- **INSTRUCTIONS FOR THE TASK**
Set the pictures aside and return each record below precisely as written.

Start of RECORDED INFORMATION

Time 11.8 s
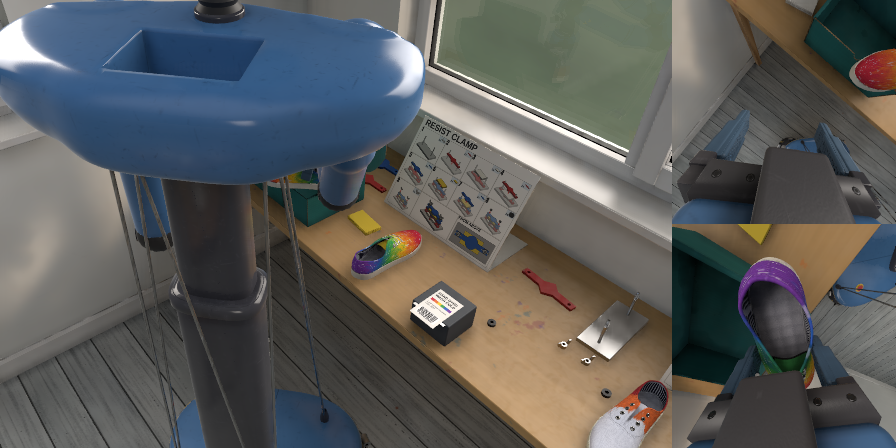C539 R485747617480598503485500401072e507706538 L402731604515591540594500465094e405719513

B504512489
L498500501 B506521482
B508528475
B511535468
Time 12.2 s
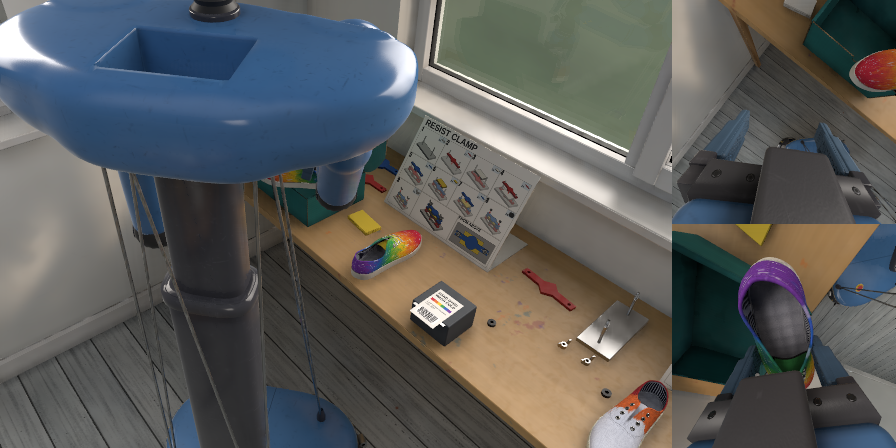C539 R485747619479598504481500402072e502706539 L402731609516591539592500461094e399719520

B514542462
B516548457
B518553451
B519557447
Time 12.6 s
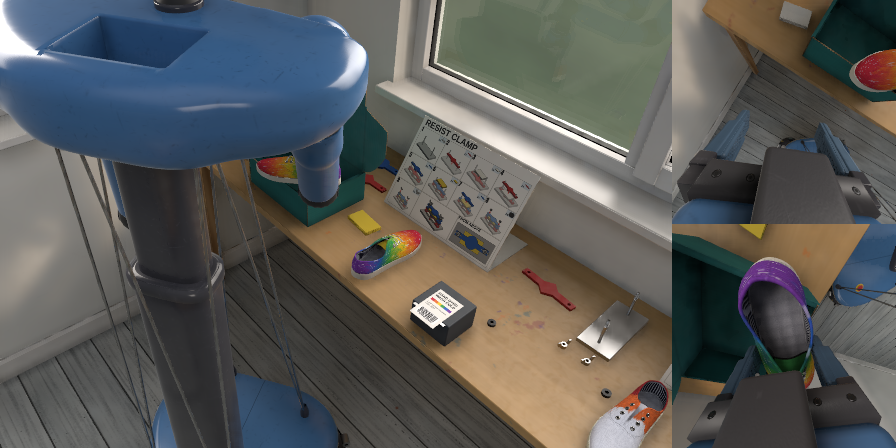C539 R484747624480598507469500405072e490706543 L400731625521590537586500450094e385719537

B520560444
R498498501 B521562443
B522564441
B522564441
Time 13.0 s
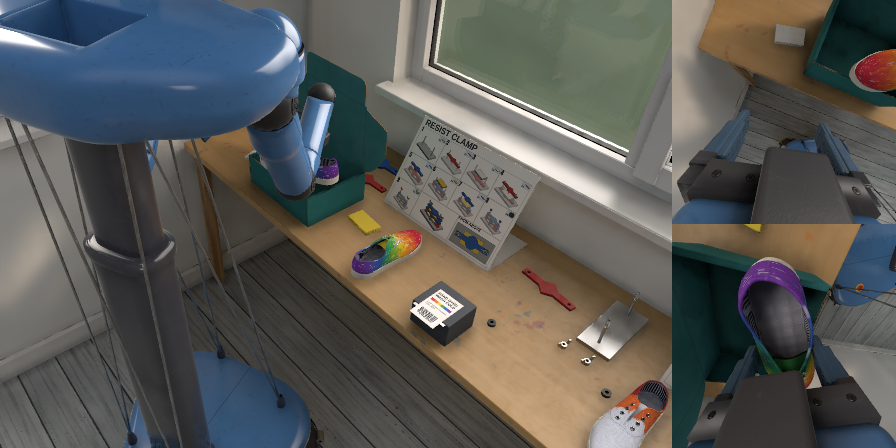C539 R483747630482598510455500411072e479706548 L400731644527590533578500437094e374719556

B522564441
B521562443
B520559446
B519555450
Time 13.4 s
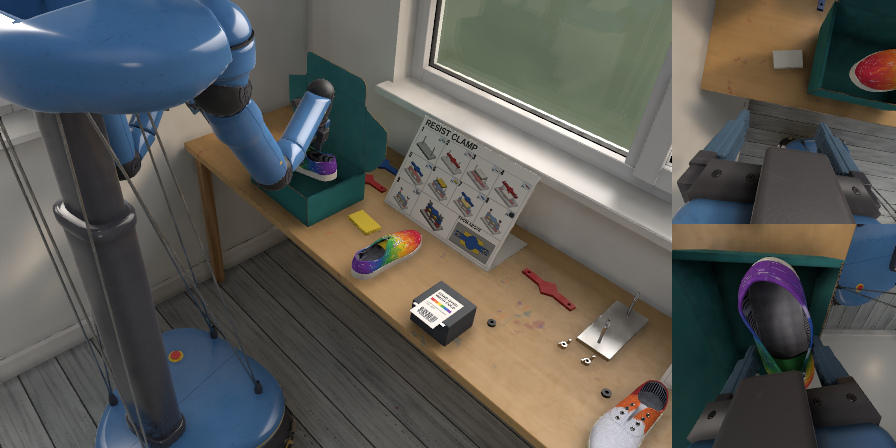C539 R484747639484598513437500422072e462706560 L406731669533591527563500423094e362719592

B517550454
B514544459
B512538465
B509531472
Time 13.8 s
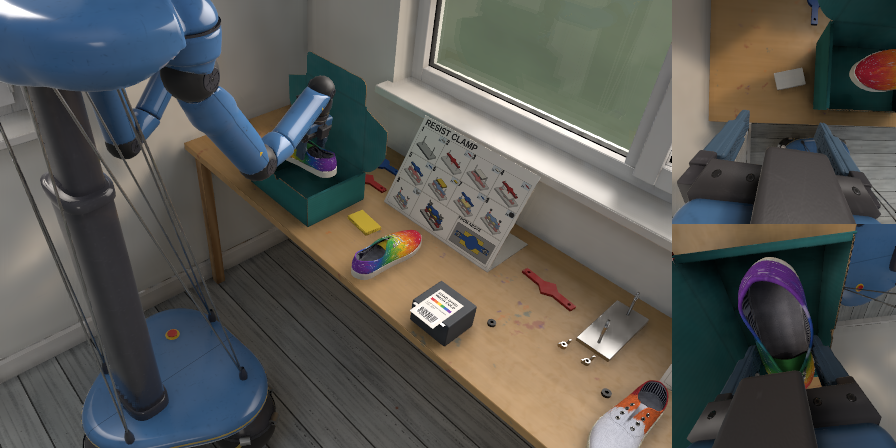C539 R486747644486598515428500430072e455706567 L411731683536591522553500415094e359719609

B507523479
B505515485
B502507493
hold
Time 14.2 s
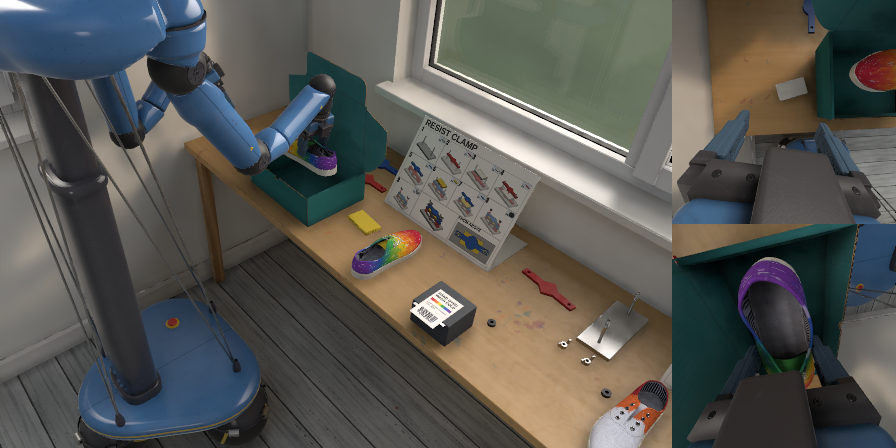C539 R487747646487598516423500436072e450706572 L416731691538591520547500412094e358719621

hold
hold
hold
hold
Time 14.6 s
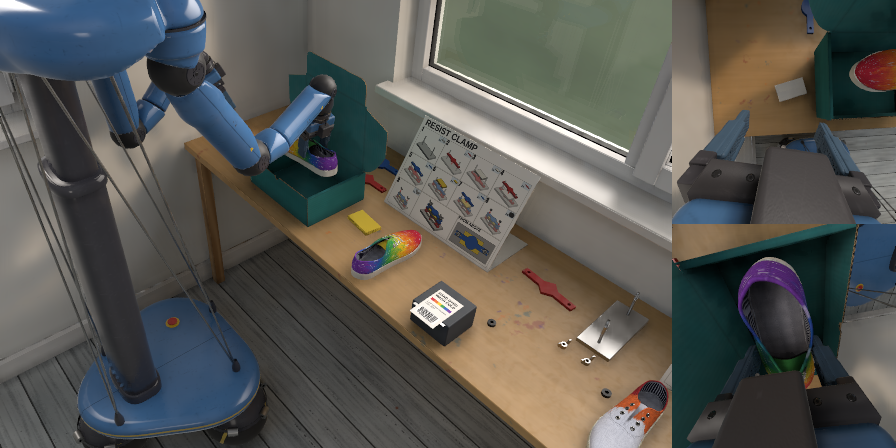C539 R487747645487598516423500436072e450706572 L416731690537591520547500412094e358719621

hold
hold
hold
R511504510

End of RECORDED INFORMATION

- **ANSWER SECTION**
Time 11.8 s
C539 R485747617480598503485500401072e507706538 L402731604515591540594500465094e405719513

B504512489
L498500501 B506521482
B508528475
B511535468
Time 12.2 s
C539 R485747619479598504481500402072e502706539 L402731609516591539592500461094e399719520

B514542462
B516548457
B518553451
B519557447
Time 12.6 s
C539 R484747624480598507469500405072e490706543 L400731625521590537586500450094e385719537

B520560444
R498498501 B521562443
B522564441
B522564441
Time 13.0 s
C539 R483747630482598510455500411072e479706548 L400731644527590533578500437094e374719556

B522564441
B521562443
B520559446
B519555450
Time 13.4 s
C539 R484747639484598513437500422072e462706560 L406731669533591527563500423094e362719592

B517550454
B514544459
B512538465
B509531472
Time 13.8 s
C539 R486747644486598515428500430072e455706567 L411731683536591522553500415094e359719609

B507523479
B505515485
B502507493
hold
Time 14.2 s
C539 R487747646487598516423500436072e450706572 L416731691538591520547500412094e358719621

hold
hold
hold
hold
Time 14.6 s
C539 R487747645487598516423500436072e450706572 L416731690537591520547500412094e358719621

hold
hold
hold
R511504510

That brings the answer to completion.